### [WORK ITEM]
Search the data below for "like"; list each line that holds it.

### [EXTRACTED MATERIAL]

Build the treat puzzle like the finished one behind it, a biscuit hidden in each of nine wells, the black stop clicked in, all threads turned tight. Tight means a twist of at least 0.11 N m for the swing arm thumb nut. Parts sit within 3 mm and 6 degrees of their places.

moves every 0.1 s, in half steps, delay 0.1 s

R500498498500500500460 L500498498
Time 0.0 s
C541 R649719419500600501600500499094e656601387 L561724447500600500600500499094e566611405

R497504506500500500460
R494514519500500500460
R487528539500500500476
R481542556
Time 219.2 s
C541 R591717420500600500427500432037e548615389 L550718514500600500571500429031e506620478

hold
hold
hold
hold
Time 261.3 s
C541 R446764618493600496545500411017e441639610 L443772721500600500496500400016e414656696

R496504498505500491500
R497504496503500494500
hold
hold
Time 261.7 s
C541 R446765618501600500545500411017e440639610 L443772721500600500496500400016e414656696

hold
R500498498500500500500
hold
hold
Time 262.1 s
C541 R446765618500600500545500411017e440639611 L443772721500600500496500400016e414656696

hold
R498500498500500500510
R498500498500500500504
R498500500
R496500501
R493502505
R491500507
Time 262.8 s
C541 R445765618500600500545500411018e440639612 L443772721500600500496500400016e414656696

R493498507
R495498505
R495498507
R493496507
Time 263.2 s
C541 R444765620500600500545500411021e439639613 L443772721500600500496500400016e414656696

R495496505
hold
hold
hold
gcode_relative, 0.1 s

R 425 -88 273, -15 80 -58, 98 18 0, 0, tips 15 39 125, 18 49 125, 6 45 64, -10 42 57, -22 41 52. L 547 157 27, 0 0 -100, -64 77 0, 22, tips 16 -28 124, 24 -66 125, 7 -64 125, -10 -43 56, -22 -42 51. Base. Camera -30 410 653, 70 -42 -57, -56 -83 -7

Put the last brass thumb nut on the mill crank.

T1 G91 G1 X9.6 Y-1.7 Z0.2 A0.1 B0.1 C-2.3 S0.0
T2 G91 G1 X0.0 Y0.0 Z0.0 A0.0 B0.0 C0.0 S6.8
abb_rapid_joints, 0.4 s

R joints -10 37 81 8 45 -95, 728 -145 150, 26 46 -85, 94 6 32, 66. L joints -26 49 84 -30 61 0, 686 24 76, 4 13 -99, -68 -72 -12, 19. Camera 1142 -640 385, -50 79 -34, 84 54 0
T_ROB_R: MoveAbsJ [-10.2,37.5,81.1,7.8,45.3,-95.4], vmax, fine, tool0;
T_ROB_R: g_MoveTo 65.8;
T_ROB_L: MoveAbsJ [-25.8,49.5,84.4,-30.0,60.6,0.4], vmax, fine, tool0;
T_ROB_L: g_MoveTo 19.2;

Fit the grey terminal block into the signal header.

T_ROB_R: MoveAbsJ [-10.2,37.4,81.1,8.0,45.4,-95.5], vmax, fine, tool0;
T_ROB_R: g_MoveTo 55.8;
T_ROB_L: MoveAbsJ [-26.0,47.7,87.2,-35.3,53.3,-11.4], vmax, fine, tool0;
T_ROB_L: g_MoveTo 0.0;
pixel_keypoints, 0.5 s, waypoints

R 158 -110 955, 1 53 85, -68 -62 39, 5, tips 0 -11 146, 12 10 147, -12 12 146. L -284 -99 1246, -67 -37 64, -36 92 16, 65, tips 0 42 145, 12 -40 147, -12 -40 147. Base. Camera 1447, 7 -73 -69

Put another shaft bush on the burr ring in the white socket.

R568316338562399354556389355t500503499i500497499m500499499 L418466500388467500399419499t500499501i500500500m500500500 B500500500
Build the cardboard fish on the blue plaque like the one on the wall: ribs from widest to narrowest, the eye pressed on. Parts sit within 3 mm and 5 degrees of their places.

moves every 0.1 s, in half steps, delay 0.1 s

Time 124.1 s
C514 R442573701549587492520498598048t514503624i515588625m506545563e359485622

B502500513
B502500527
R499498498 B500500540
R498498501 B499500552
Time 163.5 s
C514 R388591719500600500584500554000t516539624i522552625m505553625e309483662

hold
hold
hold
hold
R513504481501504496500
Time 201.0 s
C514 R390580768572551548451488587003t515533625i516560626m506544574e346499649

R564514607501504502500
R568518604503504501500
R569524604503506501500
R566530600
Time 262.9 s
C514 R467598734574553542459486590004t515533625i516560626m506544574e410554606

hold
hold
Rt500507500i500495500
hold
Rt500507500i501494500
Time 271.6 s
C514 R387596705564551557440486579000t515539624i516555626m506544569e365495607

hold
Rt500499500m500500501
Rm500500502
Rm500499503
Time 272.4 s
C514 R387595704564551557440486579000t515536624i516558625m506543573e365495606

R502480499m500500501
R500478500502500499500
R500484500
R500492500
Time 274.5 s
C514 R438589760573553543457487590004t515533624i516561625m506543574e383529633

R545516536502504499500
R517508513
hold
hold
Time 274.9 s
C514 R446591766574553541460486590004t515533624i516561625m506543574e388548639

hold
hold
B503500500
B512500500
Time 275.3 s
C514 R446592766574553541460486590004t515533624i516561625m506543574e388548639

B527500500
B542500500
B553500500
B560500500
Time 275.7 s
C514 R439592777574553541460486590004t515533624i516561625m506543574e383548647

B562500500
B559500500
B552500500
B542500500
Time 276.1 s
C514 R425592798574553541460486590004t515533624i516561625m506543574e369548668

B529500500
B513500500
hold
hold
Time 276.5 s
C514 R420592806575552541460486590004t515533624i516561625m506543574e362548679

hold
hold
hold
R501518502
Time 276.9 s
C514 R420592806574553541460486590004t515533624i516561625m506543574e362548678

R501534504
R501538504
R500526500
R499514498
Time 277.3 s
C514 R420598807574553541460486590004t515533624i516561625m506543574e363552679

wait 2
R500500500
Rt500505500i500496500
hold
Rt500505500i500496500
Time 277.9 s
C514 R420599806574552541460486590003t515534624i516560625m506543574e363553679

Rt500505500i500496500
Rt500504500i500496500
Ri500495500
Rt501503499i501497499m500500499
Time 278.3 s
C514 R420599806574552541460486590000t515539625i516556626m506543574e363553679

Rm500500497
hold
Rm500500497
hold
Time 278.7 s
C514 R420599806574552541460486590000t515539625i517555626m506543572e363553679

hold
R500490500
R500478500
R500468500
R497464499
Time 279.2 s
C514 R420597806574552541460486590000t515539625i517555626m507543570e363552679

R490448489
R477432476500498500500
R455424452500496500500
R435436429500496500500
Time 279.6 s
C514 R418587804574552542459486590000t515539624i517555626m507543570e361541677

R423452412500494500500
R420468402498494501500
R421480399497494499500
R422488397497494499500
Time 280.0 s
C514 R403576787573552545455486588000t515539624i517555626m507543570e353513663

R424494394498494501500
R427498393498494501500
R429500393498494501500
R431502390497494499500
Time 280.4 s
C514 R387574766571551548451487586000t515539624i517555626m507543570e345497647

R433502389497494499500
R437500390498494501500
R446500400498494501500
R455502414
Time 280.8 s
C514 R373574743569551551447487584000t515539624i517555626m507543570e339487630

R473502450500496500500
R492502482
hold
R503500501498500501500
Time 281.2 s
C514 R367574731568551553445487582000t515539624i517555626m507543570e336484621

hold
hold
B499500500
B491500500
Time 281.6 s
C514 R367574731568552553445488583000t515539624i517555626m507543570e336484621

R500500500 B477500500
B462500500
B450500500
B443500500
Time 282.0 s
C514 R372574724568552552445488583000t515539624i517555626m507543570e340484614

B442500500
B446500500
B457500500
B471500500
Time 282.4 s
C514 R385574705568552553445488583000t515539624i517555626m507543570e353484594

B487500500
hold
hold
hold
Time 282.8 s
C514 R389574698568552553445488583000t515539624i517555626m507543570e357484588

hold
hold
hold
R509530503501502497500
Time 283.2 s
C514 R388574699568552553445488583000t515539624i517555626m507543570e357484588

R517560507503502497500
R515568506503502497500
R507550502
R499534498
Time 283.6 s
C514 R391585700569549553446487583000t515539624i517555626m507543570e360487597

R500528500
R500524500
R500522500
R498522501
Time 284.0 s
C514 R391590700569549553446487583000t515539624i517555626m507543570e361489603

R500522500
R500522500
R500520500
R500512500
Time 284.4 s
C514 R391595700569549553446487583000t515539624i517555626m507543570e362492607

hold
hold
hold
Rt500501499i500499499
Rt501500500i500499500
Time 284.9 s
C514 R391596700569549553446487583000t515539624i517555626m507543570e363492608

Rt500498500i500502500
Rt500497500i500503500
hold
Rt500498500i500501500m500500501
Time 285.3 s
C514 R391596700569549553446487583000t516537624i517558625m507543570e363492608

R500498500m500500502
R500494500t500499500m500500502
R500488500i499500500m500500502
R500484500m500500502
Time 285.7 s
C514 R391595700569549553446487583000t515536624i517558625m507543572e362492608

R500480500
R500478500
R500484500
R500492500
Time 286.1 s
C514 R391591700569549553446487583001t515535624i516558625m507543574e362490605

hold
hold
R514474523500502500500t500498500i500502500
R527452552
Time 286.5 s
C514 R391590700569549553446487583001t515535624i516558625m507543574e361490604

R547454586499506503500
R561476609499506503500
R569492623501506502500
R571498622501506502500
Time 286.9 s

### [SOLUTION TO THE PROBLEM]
Build the treat puzzle like the finished one behind it, a biscuit hidden in each of nine wells, the black stop clicked in, all threads turned tight. Tight means a twist of at least 0.11 N m for the swing arm thumb nut. Parts sit within 3 mm and 6 degrees of their places.
Build the cardboard fish on the blue plaque like the one on the wall: ribs from widest to narrowest, the eye pressed on. Parts sit within 3 mm and 5 degrees of their places.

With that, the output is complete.